Já agora, mais algumas reflexões sobre o tema. Independentemente de ter aplaudido a ideia e de estar convicto que a razão está do lado dos que advogam o termo das reprovações, há que ter em conta que em educação a “verdade” não é simples. Mesmo na Finlândia são possíveis repetências, embora factos raríssimos; e nos Estados Unidos cada Estado pode adoptar modelos diferentes face às retenções. A investigação parece provar que a retenção de alunos é negativa a vários títulos, mas (como aliás é muito normal em educação) há sempre estudos que não comprovam completamente a tese. Recebi há dias o último número da Educational Evaluation and Policy Analysis (Junho de 2010, 32-2) e nele é publicado um artigo (“An investigation of the relationship between retention in first grade and performance on high stakes tests in third grade”, de Hughes, Chen, Thoemmes e Kwok) , no qual se relata uma cuidada investigação comparando os resultados obtidos (em testes no 3º ano) por 769 alunos do Texas, retidos e não retidos no 1º ano. Os autores concluem dizendo que “os resultados sugerem, mas não provam, que os alunos retidos no 1º ano estariam mais bem preparados para ter sucesso no teste do que se tivessem passado para o 2º ano”. Repito: isto é muito comum em educação (e não só em educação: não vemos nós a ciência médica de vez em quando pôr em causa “verdades” estabelecidas?) pelo que, usando um termo muito popular entre os estatísticos a propósito de sondagens, estes resultados "valem o que valem"....

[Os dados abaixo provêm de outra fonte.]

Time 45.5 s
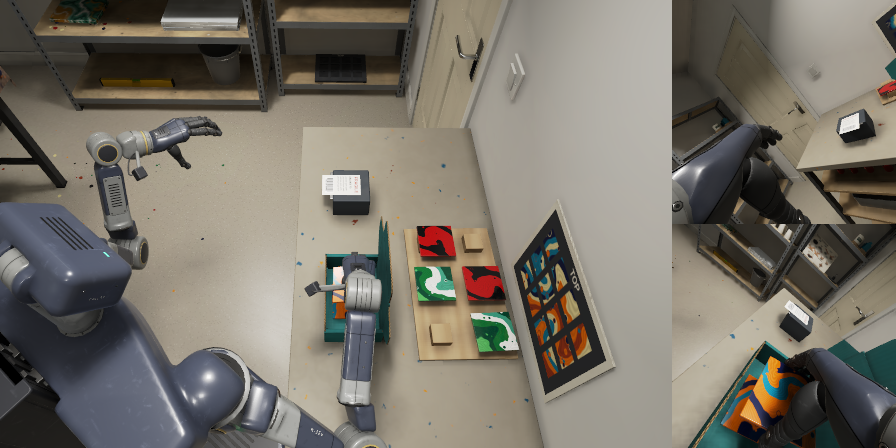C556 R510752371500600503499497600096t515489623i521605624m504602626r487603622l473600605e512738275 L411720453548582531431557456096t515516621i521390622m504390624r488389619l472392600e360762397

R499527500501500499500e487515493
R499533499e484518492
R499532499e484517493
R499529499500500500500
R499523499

Em qualquer caso, o que é necessário é encontrar modelos de apoio pedagógico e social que salvaguardem a satisfação das necessidades de todos os alunos. É muito evidente que há alunos que não serão nunca capazes de atingir os mesmos resultados (objectivos, competências, “metas”…) esperados de um aluno médio: para esses existem já situações de apoio particulares e que vi funcionar de forma exemplar recentemente. Ampliar os recursos existentes é uma da condições para que a proposta da eliminação das repetências seja possível.